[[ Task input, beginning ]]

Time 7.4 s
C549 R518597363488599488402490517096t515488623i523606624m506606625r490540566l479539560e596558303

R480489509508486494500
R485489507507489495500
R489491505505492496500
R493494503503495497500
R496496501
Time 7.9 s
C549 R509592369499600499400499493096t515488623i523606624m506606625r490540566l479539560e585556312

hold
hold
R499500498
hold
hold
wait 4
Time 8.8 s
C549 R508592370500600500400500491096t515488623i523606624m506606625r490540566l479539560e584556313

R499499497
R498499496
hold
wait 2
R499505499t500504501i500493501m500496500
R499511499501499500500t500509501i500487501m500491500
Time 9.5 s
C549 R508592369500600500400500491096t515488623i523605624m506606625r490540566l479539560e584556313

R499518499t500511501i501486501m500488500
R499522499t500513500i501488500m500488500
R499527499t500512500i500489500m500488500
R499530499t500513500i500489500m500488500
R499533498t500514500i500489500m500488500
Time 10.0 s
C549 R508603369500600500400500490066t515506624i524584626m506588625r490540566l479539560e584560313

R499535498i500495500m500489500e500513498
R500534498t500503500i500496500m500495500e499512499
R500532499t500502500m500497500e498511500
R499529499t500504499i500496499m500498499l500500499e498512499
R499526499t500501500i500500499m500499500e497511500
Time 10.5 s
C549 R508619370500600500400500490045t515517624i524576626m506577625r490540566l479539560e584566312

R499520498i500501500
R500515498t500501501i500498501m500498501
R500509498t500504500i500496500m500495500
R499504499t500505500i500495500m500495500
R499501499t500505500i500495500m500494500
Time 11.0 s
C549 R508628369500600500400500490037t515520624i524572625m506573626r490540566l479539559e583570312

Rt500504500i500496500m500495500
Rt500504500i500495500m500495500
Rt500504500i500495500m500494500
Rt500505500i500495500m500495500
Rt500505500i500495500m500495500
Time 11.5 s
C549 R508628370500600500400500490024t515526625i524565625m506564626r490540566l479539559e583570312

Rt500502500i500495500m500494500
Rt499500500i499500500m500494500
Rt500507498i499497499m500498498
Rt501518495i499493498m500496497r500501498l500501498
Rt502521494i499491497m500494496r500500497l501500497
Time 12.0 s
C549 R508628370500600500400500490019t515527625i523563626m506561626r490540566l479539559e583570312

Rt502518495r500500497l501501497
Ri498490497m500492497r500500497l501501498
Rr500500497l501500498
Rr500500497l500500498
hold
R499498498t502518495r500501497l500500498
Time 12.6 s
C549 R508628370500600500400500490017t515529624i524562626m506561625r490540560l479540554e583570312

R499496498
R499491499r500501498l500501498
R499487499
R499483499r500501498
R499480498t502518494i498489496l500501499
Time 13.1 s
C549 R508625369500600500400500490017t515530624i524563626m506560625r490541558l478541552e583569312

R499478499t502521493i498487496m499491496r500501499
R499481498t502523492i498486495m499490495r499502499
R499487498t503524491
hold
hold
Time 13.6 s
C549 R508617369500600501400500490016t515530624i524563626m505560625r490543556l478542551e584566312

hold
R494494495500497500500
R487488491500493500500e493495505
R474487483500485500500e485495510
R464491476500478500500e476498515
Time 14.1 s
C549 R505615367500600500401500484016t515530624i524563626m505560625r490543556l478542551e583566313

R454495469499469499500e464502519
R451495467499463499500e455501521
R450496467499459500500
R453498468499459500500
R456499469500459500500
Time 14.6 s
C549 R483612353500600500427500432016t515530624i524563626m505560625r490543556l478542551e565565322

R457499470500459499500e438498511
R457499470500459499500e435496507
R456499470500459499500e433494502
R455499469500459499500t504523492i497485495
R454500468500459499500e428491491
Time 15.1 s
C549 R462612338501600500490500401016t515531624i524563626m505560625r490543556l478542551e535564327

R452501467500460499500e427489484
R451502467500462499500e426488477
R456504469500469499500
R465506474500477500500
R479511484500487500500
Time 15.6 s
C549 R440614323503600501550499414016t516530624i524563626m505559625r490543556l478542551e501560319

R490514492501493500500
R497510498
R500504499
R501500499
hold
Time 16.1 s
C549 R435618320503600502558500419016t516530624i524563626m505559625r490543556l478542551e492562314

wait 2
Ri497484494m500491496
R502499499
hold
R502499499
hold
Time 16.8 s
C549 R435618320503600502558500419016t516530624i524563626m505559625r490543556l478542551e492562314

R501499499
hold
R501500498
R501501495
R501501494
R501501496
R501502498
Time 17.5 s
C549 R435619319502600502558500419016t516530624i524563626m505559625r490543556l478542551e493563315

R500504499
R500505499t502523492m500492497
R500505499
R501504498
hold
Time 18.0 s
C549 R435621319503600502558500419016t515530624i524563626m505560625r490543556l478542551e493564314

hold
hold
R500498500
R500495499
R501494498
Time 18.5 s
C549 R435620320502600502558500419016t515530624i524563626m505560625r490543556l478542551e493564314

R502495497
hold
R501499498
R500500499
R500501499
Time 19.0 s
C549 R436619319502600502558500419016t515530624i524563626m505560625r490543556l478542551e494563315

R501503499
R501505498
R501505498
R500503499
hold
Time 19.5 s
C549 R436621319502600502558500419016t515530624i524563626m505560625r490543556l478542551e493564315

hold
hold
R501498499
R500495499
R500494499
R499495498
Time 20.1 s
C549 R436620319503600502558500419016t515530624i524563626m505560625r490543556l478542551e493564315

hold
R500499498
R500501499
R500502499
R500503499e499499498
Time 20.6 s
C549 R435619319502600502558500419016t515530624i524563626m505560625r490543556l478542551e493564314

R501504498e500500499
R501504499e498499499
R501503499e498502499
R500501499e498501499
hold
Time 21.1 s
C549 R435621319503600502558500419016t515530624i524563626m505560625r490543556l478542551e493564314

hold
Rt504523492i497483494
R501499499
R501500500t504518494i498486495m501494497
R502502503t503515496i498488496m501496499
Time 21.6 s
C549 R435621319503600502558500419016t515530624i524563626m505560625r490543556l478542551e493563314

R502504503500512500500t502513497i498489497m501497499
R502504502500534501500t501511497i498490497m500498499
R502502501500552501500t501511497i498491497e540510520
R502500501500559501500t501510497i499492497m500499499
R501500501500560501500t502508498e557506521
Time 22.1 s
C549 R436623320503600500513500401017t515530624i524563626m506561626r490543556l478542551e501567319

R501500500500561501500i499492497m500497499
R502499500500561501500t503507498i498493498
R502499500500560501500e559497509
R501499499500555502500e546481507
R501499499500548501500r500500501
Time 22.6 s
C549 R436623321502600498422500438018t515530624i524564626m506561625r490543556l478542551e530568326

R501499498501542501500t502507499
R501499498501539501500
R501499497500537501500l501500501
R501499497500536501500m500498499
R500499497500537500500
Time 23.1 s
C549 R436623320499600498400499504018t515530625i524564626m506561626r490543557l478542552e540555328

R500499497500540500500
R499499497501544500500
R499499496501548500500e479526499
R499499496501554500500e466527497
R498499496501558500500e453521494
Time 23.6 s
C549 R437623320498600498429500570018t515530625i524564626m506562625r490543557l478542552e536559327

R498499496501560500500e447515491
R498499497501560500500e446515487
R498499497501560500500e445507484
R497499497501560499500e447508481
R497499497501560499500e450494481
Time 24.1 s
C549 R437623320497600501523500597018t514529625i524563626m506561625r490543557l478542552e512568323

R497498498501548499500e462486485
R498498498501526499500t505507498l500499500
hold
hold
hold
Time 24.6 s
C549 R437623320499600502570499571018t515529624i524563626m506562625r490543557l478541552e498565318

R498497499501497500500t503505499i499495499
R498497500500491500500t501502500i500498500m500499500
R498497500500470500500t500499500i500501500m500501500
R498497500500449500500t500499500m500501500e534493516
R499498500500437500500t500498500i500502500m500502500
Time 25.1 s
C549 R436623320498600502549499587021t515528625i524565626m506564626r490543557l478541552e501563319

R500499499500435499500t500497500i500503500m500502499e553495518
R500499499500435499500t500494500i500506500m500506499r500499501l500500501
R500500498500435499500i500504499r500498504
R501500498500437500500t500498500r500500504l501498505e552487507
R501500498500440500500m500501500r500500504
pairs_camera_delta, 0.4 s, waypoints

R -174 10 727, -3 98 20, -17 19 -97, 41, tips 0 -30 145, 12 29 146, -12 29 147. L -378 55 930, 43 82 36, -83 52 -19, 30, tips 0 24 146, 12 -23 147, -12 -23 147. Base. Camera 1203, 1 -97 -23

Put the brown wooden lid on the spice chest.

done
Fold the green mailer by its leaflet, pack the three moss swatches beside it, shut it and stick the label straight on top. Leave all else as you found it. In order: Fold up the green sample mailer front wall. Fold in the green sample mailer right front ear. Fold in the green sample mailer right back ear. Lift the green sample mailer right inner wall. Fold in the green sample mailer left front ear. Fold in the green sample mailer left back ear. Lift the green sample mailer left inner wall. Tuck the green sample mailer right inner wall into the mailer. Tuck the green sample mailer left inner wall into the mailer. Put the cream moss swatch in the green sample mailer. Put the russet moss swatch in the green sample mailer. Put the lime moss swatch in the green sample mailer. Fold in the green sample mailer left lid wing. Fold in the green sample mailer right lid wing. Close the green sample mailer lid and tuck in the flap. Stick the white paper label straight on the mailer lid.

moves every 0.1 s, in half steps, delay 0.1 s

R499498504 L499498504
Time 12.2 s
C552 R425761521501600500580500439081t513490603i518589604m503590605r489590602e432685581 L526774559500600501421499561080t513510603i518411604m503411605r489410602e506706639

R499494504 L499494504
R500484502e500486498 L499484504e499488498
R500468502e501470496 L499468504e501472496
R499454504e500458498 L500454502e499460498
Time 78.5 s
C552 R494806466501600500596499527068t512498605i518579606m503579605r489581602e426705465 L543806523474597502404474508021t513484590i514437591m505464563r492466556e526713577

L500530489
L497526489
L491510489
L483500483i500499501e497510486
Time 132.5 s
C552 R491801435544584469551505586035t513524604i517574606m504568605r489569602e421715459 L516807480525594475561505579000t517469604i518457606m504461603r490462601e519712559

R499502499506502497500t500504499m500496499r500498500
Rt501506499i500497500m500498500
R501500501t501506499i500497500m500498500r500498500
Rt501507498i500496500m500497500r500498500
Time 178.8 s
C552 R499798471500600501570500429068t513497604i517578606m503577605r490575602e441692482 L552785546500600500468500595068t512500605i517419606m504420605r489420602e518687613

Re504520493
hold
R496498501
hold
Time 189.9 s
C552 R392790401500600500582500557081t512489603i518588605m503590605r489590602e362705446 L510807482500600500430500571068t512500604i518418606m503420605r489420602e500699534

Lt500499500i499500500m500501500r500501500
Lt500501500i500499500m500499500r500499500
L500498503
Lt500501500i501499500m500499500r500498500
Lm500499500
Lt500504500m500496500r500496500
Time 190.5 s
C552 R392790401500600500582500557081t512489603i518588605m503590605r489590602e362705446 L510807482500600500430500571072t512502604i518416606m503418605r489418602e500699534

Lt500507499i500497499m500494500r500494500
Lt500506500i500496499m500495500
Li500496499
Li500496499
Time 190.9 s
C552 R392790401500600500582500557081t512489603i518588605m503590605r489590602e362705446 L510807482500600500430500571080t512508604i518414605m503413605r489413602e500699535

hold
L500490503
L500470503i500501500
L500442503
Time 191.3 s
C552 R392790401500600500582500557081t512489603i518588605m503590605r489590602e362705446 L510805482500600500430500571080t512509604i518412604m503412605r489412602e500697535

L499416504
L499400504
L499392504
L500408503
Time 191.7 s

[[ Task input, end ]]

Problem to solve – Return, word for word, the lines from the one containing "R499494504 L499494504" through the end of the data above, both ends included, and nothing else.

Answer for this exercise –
R499494504 L499494504
R500484502e500486498 L499484504e499488498
R500468502e501470496 L499468504e501472496
R499454504e500458498 L500454502e499460498
Time 78.5 s
C552 R494806466501600500596499527068t512498605i518579606m503579605r489581602e426705465 L543806523474597502404474508021t513484590i514437591m505464563r492466556e526713577

L500530489
L497526489
L491510489
L483500483i500499501e497510486
Time 132.5 s
C552 R491801435544584469551505586035t513524604i517574606m504568605r489569602e421715459 L516807480525594475561505579000t517469604i518457606m504461603r490462601e519712559

R499502499506502497500t500504499m500496499r500498500
Rt501506499i500497500m500498500
R501500501t501506499i500497500m500498500r500498500
Rt501507498i500496500m500497500r500498500
Time 178.8 s
C552 R499798471500600501570500429068t513497604i517578606m503577605r490575602e441692482 L552785546500600500468500595068t512500605i517419606m504420605r489420602e518687613

Re504520493
hold
R496498501
hold
Time 189.9 s
C552 R392790401500600500582500557081t512489603i518588605m503590605r489590602e362705446 L510807482500600500430500571068t512500604i518418606m503420605r489420602e500699534

Lt500499500i499500500m500501500r500501500
Lt500501500i500499500m500499500r500499500
L500498503
Lt500501500i501499500m500499500r500498500
Lm500499500
Lt500504500m500496500r500496500
Time 190.5 s
C552 R392790401500600500582500557081t512489603i518588605m503590605r489590602e362705446 L510807482500600500430500571072t512502604i518416606m503418605r489418602e500699534

Lt500507499i500497499m500494500r500494500
Lt500506500i500496499m500495500
Li500496499
Li500496499
Time 190.9 s
C552 R392790401500600500582500557081t512489603i518588605m503590605r489590602e362705446 L510807482500600500430500571080t512508604i518414605m503413605r489413602e500699535

hold
L500490503
L500470503i500501500
L500442503
Time 191.3 s
C552 R392790401500600500582500557081t512489603i518588605m503590605r489590602e362705446 L510805482500600500430500571080t512509604i518412604m503412605r489412602e500697535

L499416504
L499400504
L499392504
L500408503
Time 191.7 s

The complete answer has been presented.